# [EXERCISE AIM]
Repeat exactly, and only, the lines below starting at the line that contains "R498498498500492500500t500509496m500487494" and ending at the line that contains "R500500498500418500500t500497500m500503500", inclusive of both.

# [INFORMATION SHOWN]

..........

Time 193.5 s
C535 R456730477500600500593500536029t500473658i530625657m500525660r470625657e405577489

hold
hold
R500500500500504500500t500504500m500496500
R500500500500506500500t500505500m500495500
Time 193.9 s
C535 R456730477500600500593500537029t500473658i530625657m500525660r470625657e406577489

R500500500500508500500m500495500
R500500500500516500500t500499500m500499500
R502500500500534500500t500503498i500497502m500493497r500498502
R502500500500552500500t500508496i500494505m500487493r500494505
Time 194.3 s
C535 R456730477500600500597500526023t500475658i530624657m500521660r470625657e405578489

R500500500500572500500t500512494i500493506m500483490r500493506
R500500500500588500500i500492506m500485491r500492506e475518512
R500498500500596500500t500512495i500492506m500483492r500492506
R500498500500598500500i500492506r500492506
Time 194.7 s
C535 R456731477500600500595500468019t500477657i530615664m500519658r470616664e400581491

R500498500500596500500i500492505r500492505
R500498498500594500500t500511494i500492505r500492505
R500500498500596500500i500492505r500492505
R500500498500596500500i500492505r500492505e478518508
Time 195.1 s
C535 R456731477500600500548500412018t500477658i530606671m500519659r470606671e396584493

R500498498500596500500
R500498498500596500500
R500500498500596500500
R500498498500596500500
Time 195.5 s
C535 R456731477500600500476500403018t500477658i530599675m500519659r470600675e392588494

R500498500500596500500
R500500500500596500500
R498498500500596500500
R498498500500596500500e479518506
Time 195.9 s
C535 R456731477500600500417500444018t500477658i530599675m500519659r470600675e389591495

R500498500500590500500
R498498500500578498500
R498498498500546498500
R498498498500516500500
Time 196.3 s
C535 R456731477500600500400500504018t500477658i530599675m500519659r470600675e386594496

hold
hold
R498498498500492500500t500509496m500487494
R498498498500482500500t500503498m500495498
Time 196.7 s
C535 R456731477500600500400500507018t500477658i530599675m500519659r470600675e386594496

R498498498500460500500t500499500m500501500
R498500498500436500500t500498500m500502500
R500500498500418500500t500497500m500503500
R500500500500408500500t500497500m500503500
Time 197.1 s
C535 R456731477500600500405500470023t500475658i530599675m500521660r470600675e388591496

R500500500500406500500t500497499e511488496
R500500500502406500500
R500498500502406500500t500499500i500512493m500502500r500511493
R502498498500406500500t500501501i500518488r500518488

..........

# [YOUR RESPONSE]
R498498498500492500500t500509496m500487494
R498498498500482500500t500503498m500495498
Time 196.7 s
C535 R456731477500600500400500507018t500477658i530599675m500519659r470600675e386594496

R498498498500460500500t500499500m500501500
R498500498500436500500t500498500m500502500
R500500498500418500500t500497500m500503500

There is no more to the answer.